А Сана, пятясь как рак, выкатился из уха на волю – встряхнулся, постаравшись вернуть себе прежнее вихре-образное обличье: его заплело в чужой голове зигзагами, точно высокогорную дорогу.

Он так устал, что не заметил, как откинулся – в последний момент сумев все ж таки закатиться под кровать, чтоб никому не попасться под ноги.

Пришел он в себя от шума голосов и хлопанья дверей – над ним тюремной решеткой раскинулась проржавевшая сетка кровати, придавленная периной и провисшая посредине.

Младенец преспокойно спал в своей расписной зыбке. Сана скользнул в прихожую, взлетел – никем не замеченный – на голую, висевшую на длинном шнуре лампочку – и сверху принялся наблюдать за происходящим.

В дверь ввалилась, отдуваясь, бабка девочки Пелагея Ефремовна: пришла-де с базара, в Агрыз ходила, десять километров туда да десять обратно, ну-ка посчитай! А ведь не молоденькая уж, но, слава богу, все яйца продала, пошли нарасхват, ни одного не побила!
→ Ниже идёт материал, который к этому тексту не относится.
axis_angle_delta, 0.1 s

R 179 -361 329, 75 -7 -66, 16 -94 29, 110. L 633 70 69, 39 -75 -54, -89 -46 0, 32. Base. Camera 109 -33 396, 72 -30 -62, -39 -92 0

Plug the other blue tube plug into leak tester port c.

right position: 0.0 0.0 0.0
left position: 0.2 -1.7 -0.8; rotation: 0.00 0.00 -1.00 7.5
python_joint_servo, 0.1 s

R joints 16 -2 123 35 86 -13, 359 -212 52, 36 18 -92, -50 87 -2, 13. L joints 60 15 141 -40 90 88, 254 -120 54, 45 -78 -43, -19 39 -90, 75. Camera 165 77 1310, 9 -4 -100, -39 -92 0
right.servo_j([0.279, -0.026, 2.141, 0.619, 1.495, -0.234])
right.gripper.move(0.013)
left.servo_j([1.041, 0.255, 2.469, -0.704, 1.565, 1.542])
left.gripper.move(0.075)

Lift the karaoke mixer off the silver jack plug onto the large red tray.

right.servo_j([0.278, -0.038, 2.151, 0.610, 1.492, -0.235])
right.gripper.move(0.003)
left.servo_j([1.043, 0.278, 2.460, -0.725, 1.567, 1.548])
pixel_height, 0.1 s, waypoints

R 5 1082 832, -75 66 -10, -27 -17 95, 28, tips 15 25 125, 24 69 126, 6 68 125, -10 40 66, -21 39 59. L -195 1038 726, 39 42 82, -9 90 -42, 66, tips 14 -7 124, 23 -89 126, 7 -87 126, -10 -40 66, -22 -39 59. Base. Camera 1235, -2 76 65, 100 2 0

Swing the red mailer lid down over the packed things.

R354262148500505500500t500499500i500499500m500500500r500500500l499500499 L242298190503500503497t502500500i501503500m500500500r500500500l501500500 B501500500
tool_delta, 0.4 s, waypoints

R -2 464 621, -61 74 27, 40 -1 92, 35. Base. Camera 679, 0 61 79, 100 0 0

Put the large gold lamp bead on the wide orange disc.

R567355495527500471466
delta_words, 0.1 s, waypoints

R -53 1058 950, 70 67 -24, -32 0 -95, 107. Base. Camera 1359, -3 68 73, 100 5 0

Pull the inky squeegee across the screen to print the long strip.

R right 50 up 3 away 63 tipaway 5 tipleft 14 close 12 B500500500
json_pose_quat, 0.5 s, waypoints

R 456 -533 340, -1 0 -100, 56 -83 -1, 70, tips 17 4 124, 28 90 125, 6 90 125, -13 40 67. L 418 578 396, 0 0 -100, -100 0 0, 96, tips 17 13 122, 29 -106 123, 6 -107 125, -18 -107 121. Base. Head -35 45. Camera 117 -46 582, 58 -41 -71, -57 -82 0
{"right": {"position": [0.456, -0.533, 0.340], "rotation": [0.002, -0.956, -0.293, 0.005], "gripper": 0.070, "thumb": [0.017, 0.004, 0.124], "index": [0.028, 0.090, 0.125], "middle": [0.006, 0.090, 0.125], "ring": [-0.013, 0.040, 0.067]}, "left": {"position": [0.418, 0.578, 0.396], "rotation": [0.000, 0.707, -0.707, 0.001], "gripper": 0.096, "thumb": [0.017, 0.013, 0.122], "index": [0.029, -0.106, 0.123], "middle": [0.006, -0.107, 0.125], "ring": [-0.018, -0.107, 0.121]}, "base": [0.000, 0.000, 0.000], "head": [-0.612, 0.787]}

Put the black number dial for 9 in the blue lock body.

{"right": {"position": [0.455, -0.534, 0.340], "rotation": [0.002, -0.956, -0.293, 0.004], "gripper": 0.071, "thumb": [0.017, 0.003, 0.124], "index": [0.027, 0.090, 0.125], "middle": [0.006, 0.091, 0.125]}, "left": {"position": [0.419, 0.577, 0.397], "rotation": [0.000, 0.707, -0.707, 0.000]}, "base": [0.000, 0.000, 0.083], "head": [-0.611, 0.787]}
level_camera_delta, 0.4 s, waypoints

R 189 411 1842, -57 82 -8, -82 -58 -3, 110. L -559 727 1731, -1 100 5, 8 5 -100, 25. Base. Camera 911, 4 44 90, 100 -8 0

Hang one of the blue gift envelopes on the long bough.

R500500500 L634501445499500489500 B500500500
Мать младенца, суетясь, помогала бабке снять с плеч котомку, – кликали ее Лилькой. Не успела Пелагея опростать котомку и с толком рассказать про торговлю, как прибыли еще двое: младшая дочь Пелагеи и тетка девочки – Люция с мужем Венкой. Дядя и тетя небрежно, но с тайной гордостью вывалили на длинный стол, застланный клеенкой с выгоревшим рисунком, связки баранок, банки с тунцом и сгущенкой, пачку индийского чая: дескать, в заводской лавке продавали, на «Буммаше», и это еще что – Венке, дескать, со дня на день обещаются квартиру дать! Сана заметил, что и вторая сестра черевоста. Приглядевшись, он увидел и плод: тоже девчонка!

А Лильке было не до гостинцев, не до чужих квартир: не терпелось показать сестре новорожденную. И вот Люция поспешила в спальню-детскую и, склонившись над зыбкой, взвизгивая, принялась дивиться на невиданную и неслыханную красоту младенца: дескать, а чей это у нас такой носишечка, а чьи это у нас такие крошечные пальчики, а чей же это у нас ротанюшка… Сана успел спланировать ей на макушку и теперь хмурился: с каждым восторженным словом из глаз женщины сыпались и, буровя кожу его подопечной, проникали в тело – крохотные создания, похожие на пиявок с оскаленными личиками… Но Пелагея Ефремовна не дремала: она принялась сплевывать и стучать по столу, а после показала младшей дочери смачный кукиш: от чего микробные создания истаяли – и, в конце концов, бесследно растворились в кровотоке младенца.

– Чего ты мне кукиши-то кажешь? – возмутилась Люция. Пелагея в ответ многозначительно заявила:

– Перо скрипит, бумага молчит…

– Я не бумага, – оскорбилась младшая дочка. – Это на Венкином заводе машины выпускают, которые бумагу будут делать, а я покамесь не бумага, на мне никто ничего не напишет… И молчать я не собираюсь! Лиль, а зачем ты ребенка в удмуртской зыбке держишь? – обратилась тут Люция к сестре, и, понизив голос, добавила: – Скажут, вотянка рыжая…

– С какого боку вотянка-то?! – изумилась мать младенца. – Андрей – русский, я – тоже. И не рыжая она вовсе, темненькая, вот смотри…

– Мало ли… Найдут, с какого… А волосики у девочки всё ж таки не черные – а каштановые. Эх, деревня вы, деревня! Не могли в Город за детской кроваткой съездить?!

– Да некогда было… – стала оправдываться Лилька. – Да еще найди-пойди в твоем Городе кроватку-то, не на каждом ведь углу их продают! И как ее тащить из Города? Лошадь надо просить в Леспромхозе: дадут – не дадут… А тут Маштаковы за так отдали зыбку. А что: красиво и удобно!..

Сана был совершенно с ней согласен; и еще: в древнем ромбическом узоре покрова зыбки ясно читалось, что зыбочник, в ней прописанный, будет крепко спать, весел будет и здоров.